Biting the Hand That Feeds

Physicists may soon join the ranks of the unemployed due to artificial intelligence (AI).

Australian physicists have created an AI that can run and even improve a complex physics experiment with little oversight. They've automated an experiment creating an extremely cold gas trapped in a laser beam, known as a Bose-Einstein condensate.

Bose-Einstein condensates are some of the coldest objects in the Universe, far colder than outer space—typically less than a billionth of a degree above absolute zero. They are extremely sensitive to external disturbances, which allows them to make very precise measurements such as tiny changes in the Earth's magnetic field or gravity.

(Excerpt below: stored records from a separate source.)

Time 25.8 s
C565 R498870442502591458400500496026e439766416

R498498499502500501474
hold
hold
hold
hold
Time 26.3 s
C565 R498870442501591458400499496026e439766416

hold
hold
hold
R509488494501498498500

This experiment won three physicists the Nobel Prize in 2001. The machine was able to learn the experiment itself, from scratch, in under an hour. This same procedure would take a simple computer program longer than the age of the universe to run through all the combinations, said co-lead researcher Paul Wigley from ANU Research School of Physics and Engineering.

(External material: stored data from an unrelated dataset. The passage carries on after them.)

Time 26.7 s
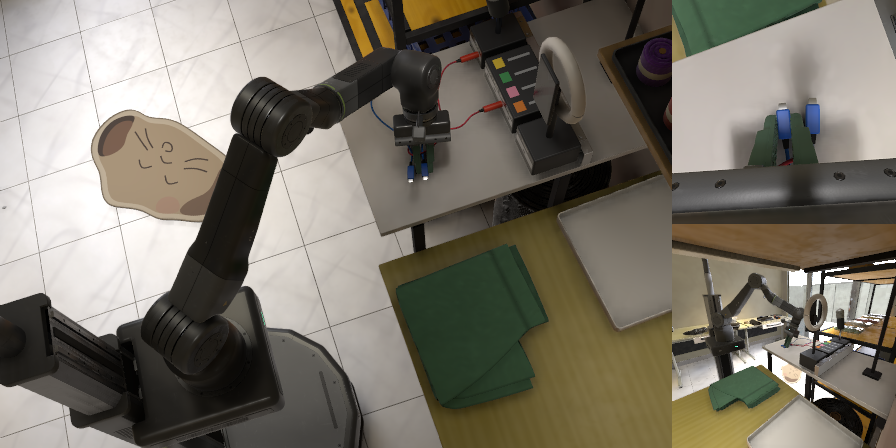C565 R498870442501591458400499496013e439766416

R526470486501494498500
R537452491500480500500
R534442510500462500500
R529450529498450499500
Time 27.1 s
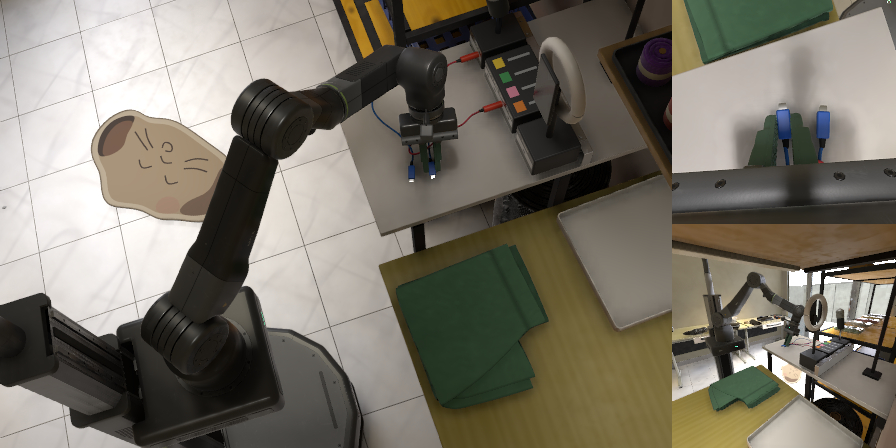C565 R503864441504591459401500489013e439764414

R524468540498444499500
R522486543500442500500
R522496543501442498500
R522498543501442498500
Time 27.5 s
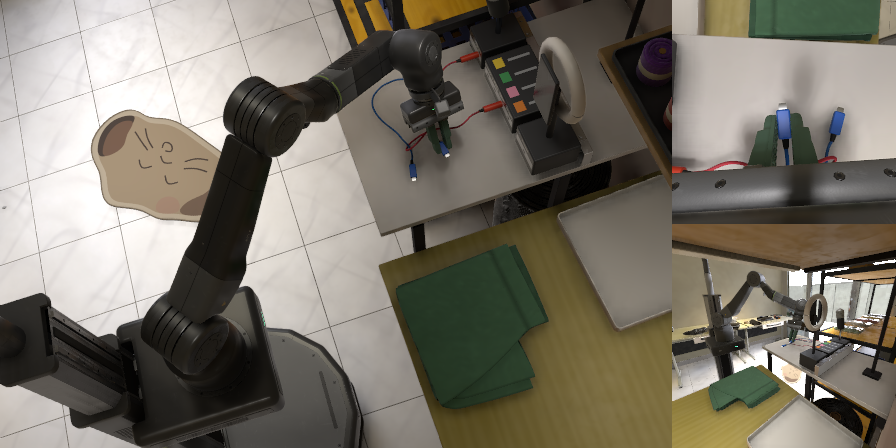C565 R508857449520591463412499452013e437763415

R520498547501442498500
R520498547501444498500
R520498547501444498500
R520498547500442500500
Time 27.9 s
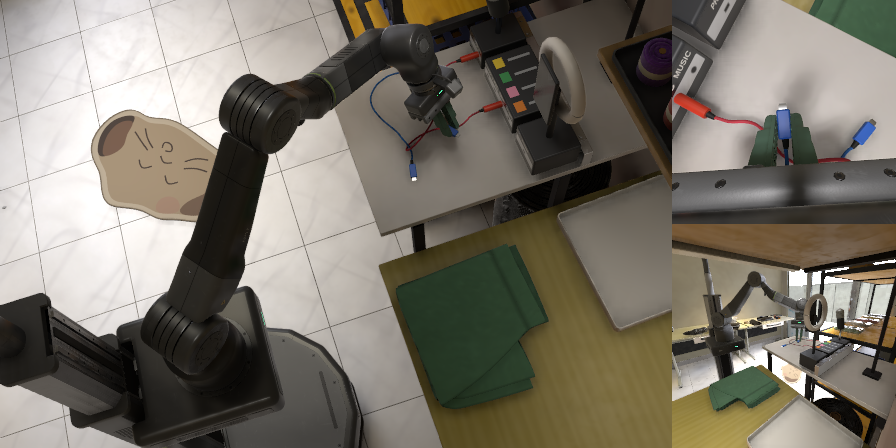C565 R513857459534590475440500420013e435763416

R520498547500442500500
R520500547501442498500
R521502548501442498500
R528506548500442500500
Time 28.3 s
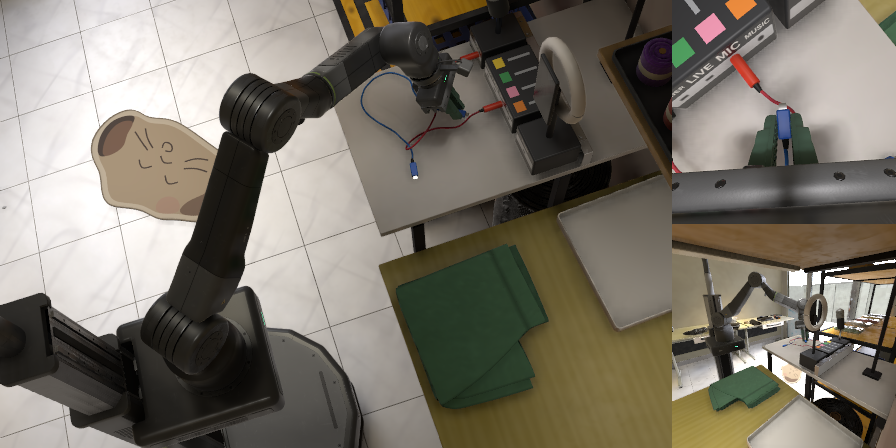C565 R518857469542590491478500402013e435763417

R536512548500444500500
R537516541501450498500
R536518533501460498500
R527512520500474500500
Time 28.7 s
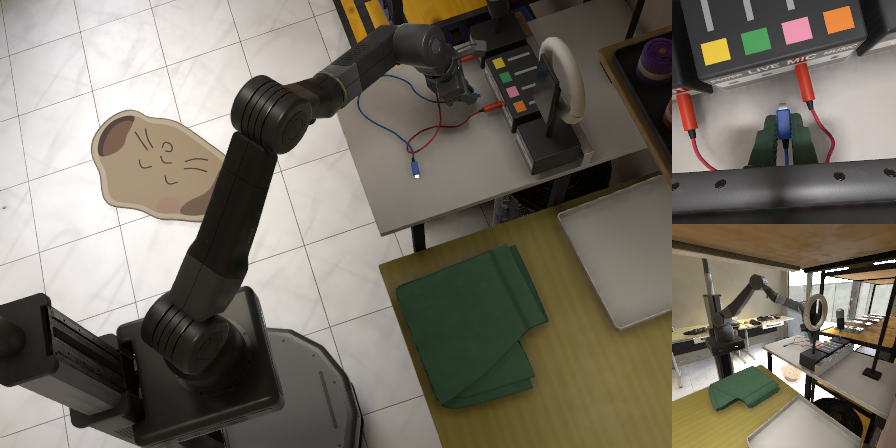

The research is published in the Nature group journal Scientific Reports .

The Experiment

The team cooled the gas to around 1 microkelvin, and then handed control of the three laser beams over to the artificial intelligence to cool the trapped gas down to a nanokelvin (billionth of a kelvin).

Credit: Australian National University

It had to figure out how to apply the lasers and control other parameters to best cool the atoms. Over dozens of repetitions, it continued to find more efficient ways to do so. The researchers never expected the methods the AI would cook up, such as changing one laser's power up and down the frequency scale, and compensating with another.

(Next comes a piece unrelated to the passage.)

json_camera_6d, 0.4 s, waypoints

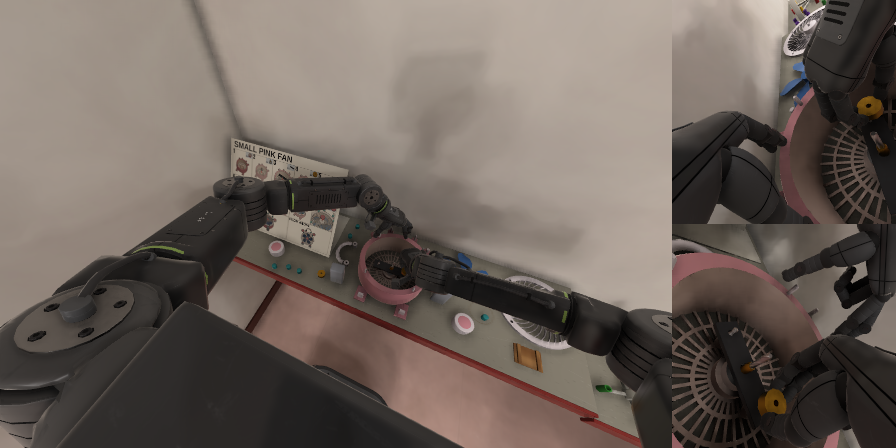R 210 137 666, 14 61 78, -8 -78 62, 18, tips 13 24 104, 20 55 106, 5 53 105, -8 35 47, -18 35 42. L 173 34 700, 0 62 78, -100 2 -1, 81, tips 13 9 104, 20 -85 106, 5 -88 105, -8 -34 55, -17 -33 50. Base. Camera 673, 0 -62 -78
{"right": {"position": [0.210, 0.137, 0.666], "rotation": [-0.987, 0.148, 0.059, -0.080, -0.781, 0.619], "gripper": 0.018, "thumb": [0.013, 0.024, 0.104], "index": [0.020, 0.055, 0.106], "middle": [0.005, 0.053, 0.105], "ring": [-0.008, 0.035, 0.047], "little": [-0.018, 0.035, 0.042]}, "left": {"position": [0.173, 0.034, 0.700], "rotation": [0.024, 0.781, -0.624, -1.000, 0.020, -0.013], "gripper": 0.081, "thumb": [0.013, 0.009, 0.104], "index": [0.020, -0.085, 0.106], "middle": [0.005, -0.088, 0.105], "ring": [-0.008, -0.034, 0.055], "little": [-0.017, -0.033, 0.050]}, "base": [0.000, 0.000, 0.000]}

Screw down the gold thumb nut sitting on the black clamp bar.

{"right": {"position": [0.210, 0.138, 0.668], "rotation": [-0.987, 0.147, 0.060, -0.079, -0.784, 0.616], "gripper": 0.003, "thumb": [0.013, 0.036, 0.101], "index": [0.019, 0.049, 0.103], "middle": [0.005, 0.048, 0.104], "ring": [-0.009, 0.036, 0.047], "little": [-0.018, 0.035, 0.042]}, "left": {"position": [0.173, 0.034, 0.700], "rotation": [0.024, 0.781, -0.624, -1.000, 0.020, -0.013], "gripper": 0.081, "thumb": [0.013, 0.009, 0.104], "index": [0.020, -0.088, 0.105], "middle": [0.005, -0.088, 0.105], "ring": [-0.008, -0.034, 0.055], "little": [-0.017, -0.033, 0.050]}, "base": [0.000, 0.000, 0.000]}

The AI is tailor-made for the specific purpose of generating Bose-Einstein condensates, but similar methods could be rigged for other applications.  And, in the meantime, it means the possibility of using this strange, ultra-cold form of matter for a broader range of pursuits, and doing so more cheaply than ever before possible.

"You could make a working device to measure gravity that you could take in the back of a car, and the artificial intelligence would recalibrate and fix itself no matter what," said Michael Hush, the author co-lead researcher.